Station 1: People in data tables
- Get to know one another by creating a data schema for data about the individuals in our class. Be sure to delimit the data types that each column can contain. Your choices for data types depend on the language or package you're using. For the purposes of this exercise, use whatever language you're most familiar with.
Station 2: Trends and predictions
Many businesses and organizations must make decisions based on predictions of conditions in the future. Anticipating cost changes over time of various inputs for a system influences planning efforts economy wide.
- Download this spreadsheet of historic data of college prices. Review the source and vet it for reliabilty.
- If a foundation is planning scholarship investments, how many more times expensive will private, four-year institutions be compared to public, two-year institutions 15 years from now?
- State a level of confidence for your estimate. Qualify your estimate based on outside factors whose changes may impact your recommendations.
- Print out or provide any backup info to justify your assertion.
Station 3: Domain knowledge
A chunk of data analysis competencies are rooted in command of field- or subject-specific knowledge. For example, Predicting changes in bus ridership due to economic shifts are made best by those who know transportation the best.
- Visit this site exploring data in crime prediction algorithms. Summarize the findings from this study. Take moment to discuss with your group what data science has to contribute to this discussion.

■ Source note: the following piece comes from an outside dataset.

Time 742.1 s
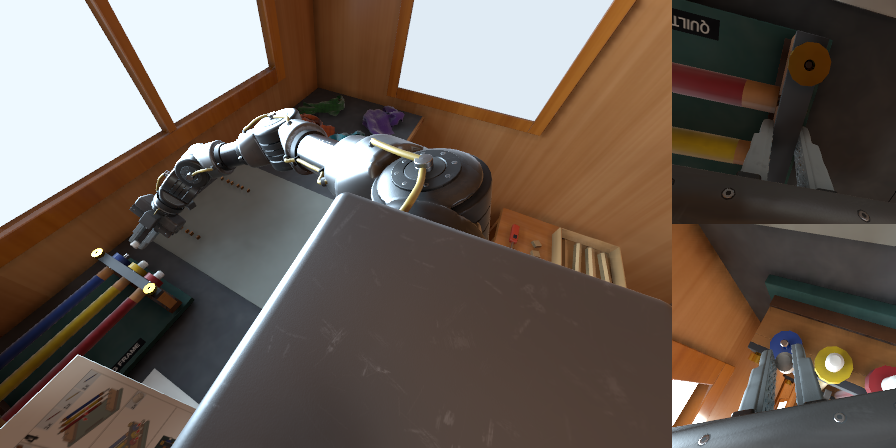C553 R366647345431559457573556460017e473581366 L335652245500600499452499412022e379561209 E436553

- Compare this data-related study to this one, by Mark Egge, who analyzed bus bunching patterns in Pittsburgh. What did Mark's study find?
- How are the applications of data science different in these two studies? What standards of data reliability or integrity exist? How are they different?
Station 4: Gapminder Web!
In this station, you'll have the chance to explore a data visualization tool that has shaped the development of many online data visualization tools.
- Visit the GapMinder web app. Devote about 5 minutes to just exploring the interface, tinkering with trends through time, etc.
- The default chart shows income versus life expectancy by country. View the timeline video since 1800 with your team. Make a list of the factors that contribute to the major shifts and jumps seen by various country groups in this visualization.
- Prioritize with your group the three factors which make this tool one of the most successful visualization endeavors of all of the internet.
- Visualization babies per woman versus Income on the X axis. Discuss with your group the trends since 1800. What outliners exist? Why do they exist? How could the data be misinterpreted?
- Explore the several other visualization modes other than "bubbles" such as "maps" and "trends". Which mode is the least intuitive for the lay user? Most intuitive?
Station 5: Final project review
- All of the pilot course's final projects are uploaded to our shared directory. Find this shared directory by navigating back to technologyrediscovery.net >> DAT-102 >> SP18 Final Project Shared Directory
- Some students chose more ambitious final projects than others. Dedicate a few minutes to reviewing at least 3 of the projects. Create a Plus-Delta table for the projects with your group: What did you think the students did well, overall? What areas of improvement could be made in their efforts?
- Discuss with your group any burning ideas you have for final projects in DAT-102!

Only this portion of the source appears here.